Strong Dependence of Magnetic Damping and Magnetization on Deposition Temperature in Highly Magnetostrictive NiZnAl Ferrite Thin Films

Abstract

Zn/Al co-doped nickel ferrites (NZAFO) with ultralow magnetic damping and large magnetostriction are critically needed for use in tunable spintronic devices and dissipationless quantum computation. However, the growth of epitaxial NZAFO thin films with optimized properties is difficult due to their tendency to form anti-site defects and antiphase boundaries, even on isostructural spinel substrate. Here, growth temperature-dependent ferromagnetic resonance (FMR) and magnetization have been systematically investigated. The saturate magnetization and damping linewidth have decreased from 114 to 70 emu/cc and 321 to 12 Oe as deposition temperature increased from 500 °C to 650 °C, respectively.
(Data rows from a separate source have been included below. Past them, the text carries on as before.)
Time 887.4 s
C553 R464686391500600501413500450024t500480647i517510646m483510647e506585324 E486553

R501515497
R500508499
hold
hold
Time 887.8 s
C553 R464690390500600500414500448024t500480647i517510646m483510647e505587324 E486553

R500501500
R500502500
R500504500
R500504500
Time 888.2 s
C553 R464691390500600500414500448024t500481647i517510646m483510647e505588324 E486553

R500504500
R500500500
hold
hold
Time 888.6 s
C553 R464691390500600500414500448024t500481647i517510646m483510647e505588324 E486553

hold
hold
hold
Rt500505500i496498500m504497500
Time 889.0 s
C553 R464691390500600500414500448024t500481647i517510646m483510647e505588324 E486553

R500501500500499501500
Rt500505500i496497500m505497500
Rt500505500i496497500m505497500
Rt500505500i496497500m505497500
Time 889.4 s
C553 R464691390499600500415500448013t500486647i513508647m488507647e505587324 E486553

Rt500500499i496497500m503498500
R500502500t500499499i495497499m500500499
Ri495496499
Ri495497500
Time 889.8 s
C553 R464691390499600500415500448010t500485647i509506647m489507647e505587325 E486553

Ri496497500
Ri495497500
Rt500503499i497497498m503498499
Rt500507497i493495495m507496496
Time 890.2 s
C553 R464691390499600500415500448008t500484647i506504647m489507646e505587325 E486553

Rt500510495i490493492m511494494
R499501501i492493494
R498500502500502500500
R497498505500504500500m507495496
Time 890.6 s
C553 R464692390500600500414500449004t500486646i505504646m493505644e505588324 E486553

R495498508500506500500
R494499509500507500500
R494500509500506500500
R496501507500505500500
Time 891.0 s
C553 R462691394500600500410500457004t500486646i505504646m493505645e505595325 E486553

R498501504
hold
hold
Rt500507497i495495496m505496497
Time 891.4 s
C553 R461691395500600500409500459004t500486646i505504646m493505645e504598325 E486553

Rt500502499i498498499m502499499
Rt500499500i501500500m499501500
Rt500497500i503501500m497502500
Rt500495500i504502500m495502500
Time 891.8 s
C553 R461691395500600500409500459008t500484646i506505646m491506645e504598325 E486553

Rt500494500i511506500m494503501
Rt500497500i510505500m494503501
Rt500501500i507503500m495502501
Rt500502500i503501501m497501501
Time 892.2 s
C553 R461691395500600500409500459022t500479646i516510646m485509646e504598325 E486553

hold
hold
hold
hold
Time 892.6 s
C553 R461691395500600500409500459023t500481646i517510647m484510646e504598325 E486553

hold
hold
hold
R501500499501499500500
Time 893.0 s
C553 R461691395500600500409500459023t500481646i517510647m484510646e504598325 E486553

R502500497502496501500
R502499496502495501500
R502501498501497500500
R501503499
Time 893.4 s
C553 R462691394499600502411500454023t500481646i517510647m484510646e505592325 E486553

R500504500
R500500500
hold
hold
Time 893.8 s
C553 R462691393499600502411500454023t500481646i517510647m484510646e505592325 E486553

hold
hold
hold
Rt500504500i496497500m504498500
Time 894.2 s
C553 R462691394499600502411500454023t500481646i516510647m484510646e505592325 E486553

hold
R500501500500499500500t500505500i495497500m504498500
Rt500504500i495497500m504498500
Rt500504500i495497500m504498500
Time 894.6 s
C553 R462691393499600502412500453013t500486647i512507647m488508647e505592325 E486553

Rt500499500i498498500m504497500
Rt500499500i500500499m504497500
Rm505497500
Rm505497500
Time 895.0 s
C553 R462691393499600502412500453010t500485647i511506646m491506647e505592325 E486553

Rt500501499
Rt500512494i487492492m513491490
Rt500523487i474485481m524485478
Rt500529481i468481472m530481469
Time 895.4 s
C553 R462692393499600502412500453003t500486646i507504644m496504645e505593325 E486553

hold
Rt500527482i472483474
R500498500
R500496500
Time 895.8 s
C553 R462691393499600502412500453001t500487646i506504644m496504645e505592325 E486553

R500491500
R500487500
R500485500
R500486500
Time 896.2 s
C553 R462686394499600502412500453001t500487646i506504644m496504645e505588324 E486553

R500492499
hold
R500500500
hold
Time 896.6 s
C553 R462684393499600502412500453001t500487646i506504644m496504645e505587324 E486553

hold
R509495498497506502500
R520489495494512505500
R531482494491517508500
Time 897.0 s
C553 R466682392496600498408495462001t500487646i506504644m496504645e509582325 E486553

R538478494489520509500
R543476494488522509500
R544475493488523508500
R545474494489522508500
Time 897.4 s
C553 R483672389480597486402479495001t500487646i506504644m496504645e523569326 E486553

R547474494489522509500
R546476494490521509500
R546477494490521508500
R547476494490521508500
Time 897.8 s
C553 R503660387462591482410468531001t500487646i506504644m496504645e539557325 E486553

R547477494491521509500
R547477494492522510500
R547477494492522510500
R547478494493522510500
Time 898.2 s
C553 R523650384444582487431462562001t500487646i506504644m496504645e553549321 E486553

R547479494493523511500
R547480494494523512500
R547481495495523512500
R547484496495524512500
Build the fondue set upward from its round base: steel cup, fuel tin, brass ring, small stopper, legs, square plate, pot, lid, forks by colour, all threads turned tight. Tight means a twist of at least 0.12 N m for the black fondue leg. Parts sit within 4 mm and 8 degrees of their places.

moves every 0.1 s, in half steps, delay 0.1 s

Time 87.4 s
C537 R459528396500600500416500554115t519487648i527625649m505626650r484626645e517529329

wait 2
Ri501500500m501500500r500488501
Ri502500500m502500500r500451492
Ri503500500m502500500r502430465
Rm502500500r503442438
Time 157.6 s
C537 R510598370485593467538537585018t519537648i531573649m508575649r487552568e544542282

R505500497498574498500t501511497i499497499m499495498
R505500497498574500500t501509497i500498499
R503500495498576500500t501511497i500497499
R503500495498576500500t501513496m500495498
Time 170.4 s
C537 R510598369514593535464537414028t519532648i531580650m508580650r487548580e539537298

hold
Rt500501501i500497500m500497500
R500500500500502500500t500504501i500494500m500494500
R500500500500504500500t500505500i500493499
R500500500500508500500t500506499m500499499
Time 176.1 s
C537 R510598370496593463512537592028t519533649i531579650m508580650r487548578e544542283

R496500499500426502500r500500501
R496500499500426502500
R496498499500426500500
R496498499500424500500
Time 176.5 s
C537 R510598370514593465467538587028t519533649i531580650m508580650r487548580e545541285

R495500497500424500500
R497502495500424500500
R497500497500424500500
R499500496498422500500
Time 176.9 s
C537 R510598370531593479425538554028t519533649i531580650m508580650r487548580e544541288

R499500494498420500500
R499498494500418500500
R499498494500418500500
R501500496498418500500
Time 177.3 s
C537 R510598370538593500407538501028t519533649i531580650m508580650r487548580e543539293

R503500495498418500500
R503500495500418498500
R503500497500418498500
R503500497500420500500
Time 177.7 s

With further optimization of the film thickness, a minimum FMR linewidth of 7.5 Oe has been observed, only 1.74% of that of bulk form NZAFO materials. Further increasing of deposition temperature to 700 °C results in a dramatic increase in the magnetic coercive field and damping linewidth. The magnetostriction and magnetocrystalline anisotropy are relatively stable in a large temperature range. The strong dependence between magnetic properties and the deposition temperature has been explained in terms of cation redistribution and evaporation. The insulating ferrimagnetic NZAFO with ultralow microwave loss and strain tunable static and dynamic magnetic properties serve as a promising candidate to be used in various tunable electronic devices.